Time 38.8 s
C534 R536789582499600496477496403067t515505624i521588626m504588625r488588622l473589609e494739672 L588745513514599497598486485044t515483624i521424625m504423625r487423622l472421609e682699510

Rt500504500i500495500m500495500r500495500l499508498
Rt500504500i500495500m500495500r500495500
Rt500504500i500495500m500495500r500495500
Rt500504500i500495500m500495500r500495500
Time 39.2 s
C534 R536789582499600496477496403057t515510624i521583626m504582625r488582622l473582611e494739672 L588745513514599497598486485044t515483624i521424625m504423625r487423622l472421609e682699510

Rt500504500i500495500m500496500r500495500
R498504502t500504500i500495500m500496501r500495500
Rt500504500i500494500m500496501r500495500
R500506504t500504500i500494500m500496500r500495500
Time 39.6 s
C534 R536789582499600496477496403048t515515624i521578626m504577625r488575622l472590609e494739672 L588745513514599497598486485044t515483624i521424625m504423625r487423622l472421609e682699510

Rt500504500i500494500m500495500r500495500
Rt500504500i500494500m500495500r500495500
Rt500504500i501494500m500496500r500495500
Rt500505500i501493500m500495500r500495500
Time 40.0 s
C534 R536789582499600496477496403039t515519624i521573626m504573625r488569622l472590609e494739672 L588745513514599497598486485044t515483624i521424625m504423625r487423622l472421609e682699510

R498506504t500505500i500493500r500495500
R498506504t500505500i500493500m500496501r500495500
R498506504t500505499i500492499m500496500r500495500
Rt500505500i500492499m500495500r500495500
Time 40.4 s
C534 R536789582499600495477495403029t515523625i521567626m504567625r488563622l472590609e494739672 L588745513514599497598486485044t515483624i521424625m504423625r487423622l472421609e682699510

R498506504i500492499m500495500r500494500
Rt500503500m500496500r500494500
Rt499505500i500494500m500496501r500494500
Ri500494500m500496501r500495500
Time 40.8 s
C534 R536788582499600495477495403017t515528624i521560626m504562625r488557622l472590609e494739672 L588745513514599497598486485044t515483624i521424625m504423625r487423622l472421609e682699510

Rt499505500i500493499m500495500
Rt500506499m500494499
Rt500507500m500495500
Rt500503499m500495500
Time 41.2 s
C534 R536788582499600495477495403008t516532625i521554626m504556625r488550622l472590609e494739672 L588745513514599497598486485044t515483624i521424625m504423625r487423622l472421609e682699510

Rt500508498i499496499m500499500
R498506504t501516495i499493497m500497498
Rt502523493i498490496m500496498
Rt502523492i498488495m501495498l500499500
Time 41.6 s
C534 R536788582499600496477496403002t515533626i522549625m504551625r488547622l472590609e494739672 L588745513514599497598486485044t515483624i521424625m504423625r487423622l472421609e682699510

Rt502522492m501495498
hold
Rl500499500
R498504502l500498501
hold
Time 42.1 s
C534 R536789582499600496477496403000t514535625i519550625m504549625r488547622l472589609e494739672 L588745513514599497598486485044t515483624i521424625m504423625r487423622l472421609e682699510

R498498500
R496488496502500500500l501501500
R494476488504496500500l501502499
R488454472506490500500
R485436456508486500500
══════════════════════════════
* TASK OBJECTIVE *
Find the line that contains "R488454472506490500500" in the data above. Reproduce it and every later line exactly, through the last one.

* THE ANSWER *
R488454472506490500500
R485436456508486500500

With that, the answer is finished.